“Unabomber with flowers”. May it be our best option to stave off AI superintelligence explosion?

There are many ways to try to prevent catastrophic AI developments by actively getting involved as a researcher, political activist or entrepreneur. In fact, I am trying to do my part as a Executive Director of the Open Media Cluster.

But maybe the best thing we can do to help reduce chances of the catastrophic risks of artificial super-intelligence explosion (and other existential risks) become a “Unabomber with flowers“.

By that I mean, we could hide out in the woods, as the Unabomber did, to live in modern off-grid eco-villages somewhere. But, instead of sending bombs to those most irresponsibly advancing general Artificial Intelligence, we’d send them flowers, letters and fresh produce, and invitations for a free travel in the woods.

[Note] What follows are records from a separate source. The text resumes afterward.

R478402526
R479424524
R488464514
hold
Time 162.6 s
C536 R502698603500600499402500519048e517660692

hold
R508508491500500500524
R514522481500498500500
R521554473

Here’s what the  wrote in the Unabomber wrote in his manifesto “Industrial Society and Its Future”, published by the New York Times in 1995:  

173. If the machines are permitted to make all their own decisions, we can’t make any conjectures as to the results, because it is impossible to guess how such machines might behave. We only point out that the fate of the human race would be at the mercy of the machines. It might be argued that the human race would never be foolish enough to hand over all the power to the machines. But we are suggesting neither that the human race would voluntarily turn power over to the machines nor that the machines would willfully seize power. What we do suggest is that the human race might easily permit itself to drift into a position of such dependence on the machines that it would have no practical choice but to accept all of the machines decisions. As society and the problems that face it become more and more complex and machines become more and more intelligent, people will let machines make more of their decision for them, simply because machine-made decisions will bring better result than man-made ones. Eventually a stage may be reached at which the decisions necessary to keep the system running will be so complex that human beings will be incapable of making them intelligently. At that stage the machines will be in effective control. People won’t be able to just turn the machines off, because they will be so dependent on them that turning them off would amount to suicide.

My wife Vera and my dear friend Beniamino Minnella surely think so.